Близкие и родственники всячески пытались успокоить, утешить, обнадежить родного и драгоценного человека, хотя даже малейшие  усилия были обречены на фиаско. Они выходили из палаты один за другим в поисках врача, который удосужился бы уведомить их о решении коллоквиума. Но врачи, словно почувствовав это, обходили родственников поэта стороной и как - будто тянули время умышленно, не проявляя желания раскрыть им правду. В какой-то момент больной решился встать с постели и требовал, чтобы его списали домой, что заставило врачей наконец-то объявить о решении совета докторов.
– Вообще, у нас новости не из лучших. Нашему пациенту требуется трансплантация сердца. Ибо в противном случае, минуты его жизни сочтены.
Вердикт уважаемых докторов оказался слишком суровым для поэта, чьё любящее, созидающее, пламенное сердце вынуждено было подчиниться жестокому приговору. В ответ, конечно, никто не возражал, кроме самой жертвы свирепой болезни.
– То, о чём вы говорите, сплошная ерунда. Кто вам дал права распорядиться моим сердцем? – возмущался поэт,  лицо которого было синего цвета. Видимо болезнь обострялась всё больше и больше.
– Но, наша прямая обязанность заключается в спасении человеческой жизни. Разве этого не достаточно?
– Не достаточно! Потому, что в этом случае необходимо и моё согласие. Неужели вам не ясно?
– В этом случае, уважаемый, мы не имеем морального права пренебречь драгоценным временем. Трансплантация состоится. Это окончательное решение и мы не допустим каких–либо претензий.
– Да, вы. Вы! Своим упорством лишаете меня всего, чего я добился непосильным трудом.  – удивился поэт хладнокровию врача.
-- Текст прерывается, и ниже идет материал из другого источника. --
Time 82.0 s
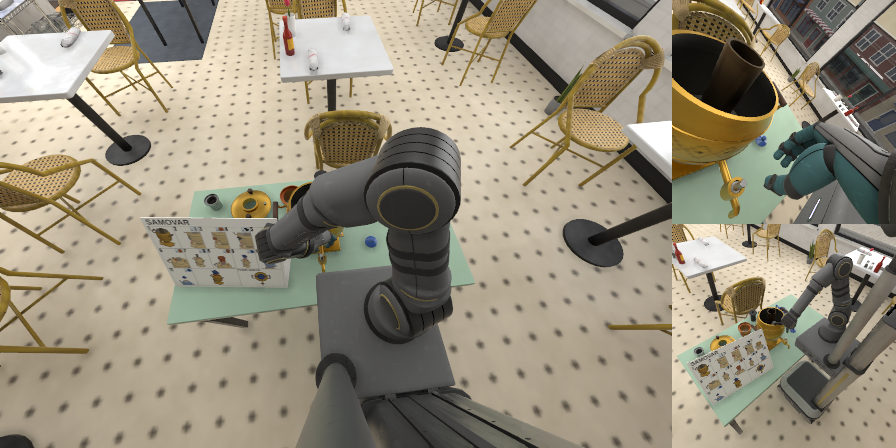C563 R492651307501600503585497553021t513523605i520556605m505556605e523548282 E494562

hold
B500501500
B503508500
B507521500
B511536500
– Это мы-то? – усмехнулся врач – Мы, которые готовы подарить вас снова массе ваших поклонников?
– Разве вы не способны понять, что без этого измученного сердца, я стану тем, кем являлся до сих пор для своего народа?
– Послушайте. При чём здесь сердце, когда вы размышляете головой?
– Тут вы не правы. Мой талант получает силу, выпивается вдохновением от моего сердца. Без него смысл моего существования равняется нулю. Вы, проведя трансплантацию, забираете у меня всего ценного, против которого вы противитесь горой. Не делайте этого. Не совершайте грубой ошибки. Ибо это будет стоить мне жизни.
– Глупости. Человек, который творил всю свою жизнь, даже при всём желании не сумеет забыть строк собственных стихотворений. Память – большое чудо. Для того, чтобы превратить вас в настоящего зомби, следует лишить вас памяти, а не больного сердца, по милости которого Вас скоро не станет.
– Но творения поэта – являются плодом души, а не разума, о чём вы так вдохновенно рассуждаете.
И творения  поэта, которые являлись плодом души, а не разума, как утверждал творец, в скором времени канули в бездну, как только его вынесли из палаты….
…. Мужчина средних лет сидел на скамейке, приглядываясь на волны Каспийского моря и на неровное порхание белых чаек по всему горизонту, где оледенел усталый взгляд некогда лишённого «жизни» рассеянного поэта.